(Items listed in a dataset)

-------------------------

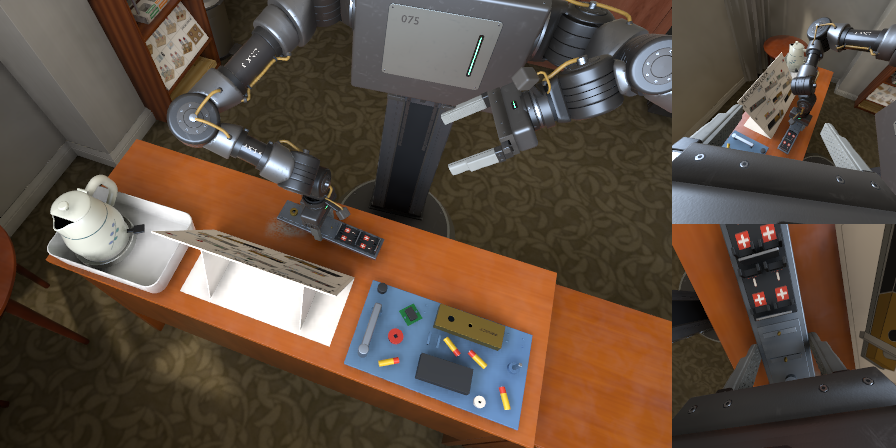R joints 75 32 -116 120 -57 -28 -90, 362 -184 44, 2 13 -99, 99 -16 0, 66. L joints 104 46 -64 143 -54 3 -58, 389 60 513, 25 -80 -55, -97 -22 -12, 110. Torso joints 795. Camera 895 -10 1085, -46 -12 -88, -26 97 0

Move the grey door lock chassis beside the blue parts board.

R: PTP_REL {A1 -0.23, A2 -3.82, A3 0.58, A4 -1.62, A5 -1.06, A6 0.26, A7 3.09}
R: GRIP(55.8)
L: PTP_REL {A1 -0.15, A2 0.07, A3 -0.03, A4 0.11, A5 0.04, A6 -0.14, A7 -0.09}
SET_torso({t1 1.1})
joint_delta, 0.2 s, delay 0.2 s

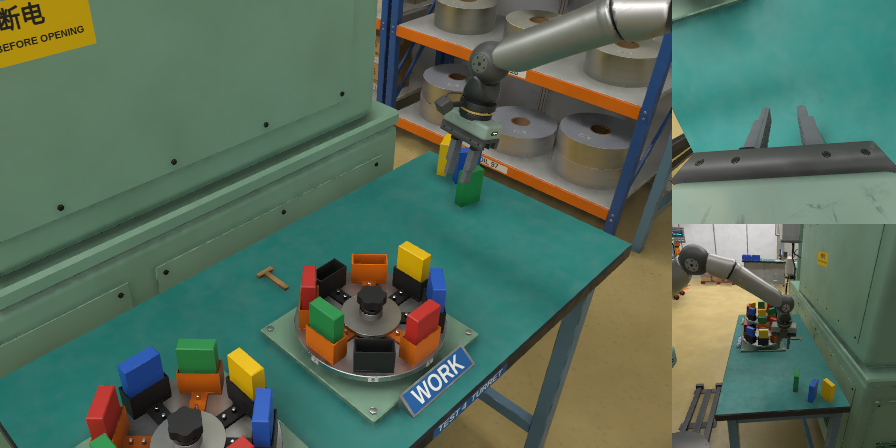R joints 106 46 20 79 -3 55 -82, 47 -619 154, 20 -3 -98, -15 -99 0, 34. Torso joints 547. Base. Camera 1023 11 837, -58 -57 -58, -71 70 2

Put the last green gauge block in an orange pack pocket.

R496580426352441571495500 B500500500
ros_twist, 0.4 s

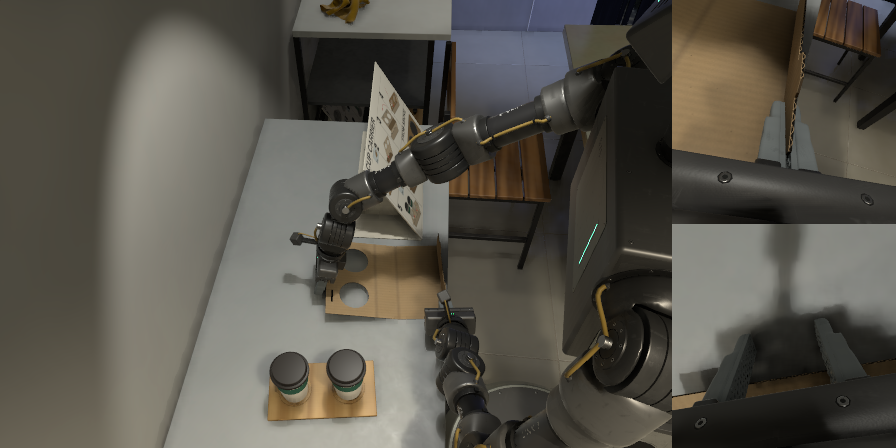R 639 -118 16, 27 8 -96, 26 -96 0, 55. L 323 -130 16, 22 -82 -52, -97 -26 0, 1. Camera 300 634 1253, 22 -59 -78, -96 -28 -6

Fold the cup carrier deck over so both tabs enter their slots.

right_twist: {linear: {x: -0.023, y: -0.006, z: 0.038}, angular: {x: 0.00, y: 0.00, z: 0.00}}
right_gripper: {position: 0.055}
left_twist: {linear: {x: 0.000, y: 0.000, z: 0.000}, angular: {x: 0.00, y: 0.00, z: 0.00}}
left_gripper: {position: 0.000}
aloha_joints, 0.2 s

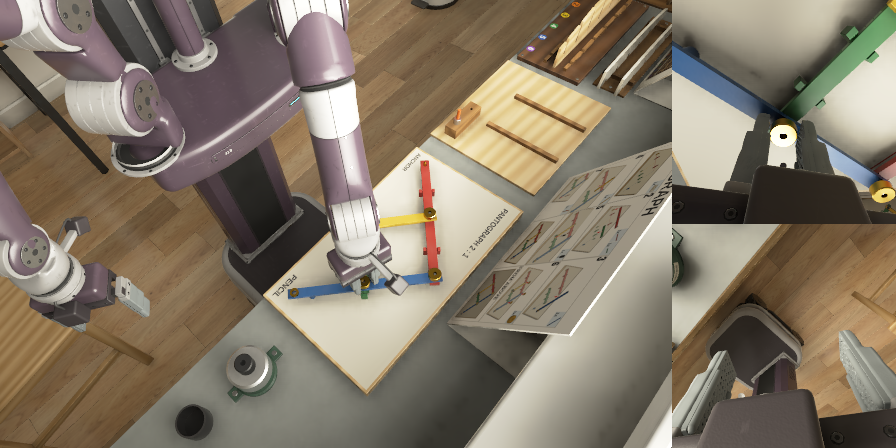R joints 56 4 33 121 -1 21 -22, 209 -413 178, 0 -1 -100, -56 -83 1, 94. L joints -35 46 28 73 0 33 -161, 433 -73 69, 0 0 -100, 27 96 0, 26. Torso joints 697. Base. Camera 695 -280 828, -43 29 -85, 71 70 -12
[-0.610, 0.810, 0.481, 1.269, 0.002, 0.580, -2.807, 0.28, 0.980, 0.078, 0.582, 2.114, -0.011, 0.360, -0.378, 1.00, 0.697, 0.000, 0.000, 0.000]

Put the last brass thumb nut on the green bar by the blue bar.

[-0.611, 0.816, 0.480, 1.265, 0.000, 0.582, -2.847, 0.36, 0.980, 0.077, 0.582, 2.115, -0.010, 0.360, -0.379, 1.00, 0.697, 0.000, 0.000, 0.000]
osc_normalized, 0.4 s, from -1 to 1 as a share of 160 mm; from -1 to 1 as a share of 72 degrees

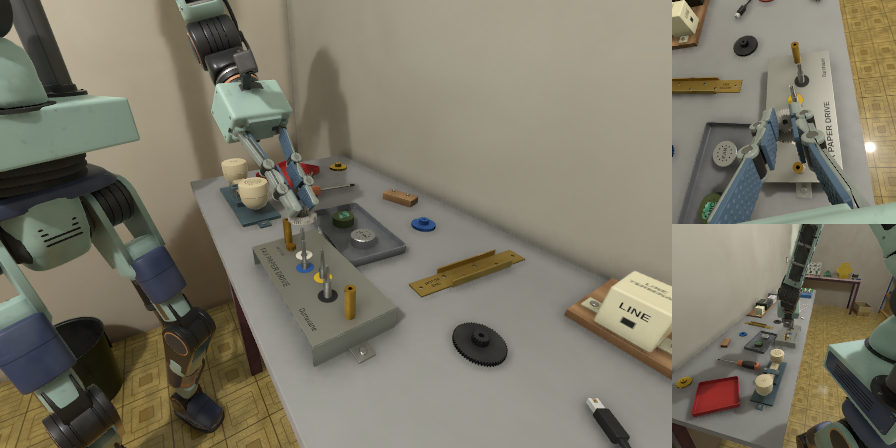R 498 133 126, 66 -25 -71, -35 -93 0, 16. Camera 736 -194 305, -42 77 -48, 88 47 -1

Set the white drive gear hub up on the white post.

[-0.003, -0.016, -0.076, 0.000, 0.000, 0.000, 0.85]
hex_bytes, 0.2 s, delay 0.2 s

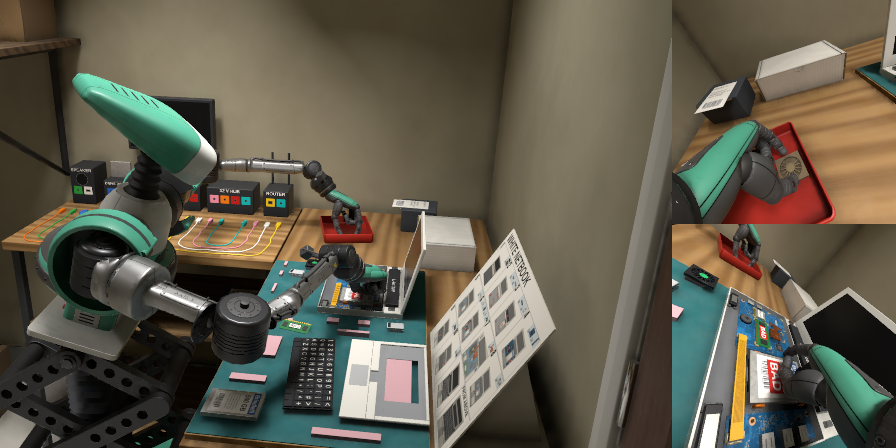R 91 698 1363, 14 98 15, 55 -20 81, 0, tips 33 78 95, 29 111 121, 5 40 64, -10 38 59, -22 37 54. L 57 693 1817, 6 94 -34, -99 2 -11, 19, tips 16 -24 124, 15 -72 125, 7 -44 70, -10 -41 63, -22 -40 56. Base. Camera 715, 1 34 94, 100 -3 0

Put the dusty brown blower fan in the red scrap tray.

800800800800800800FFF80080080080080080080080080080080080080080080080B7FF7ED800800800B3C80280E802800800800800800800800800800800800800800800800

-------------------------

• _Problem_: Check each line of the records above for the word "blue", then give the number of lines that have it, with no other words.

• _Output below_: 2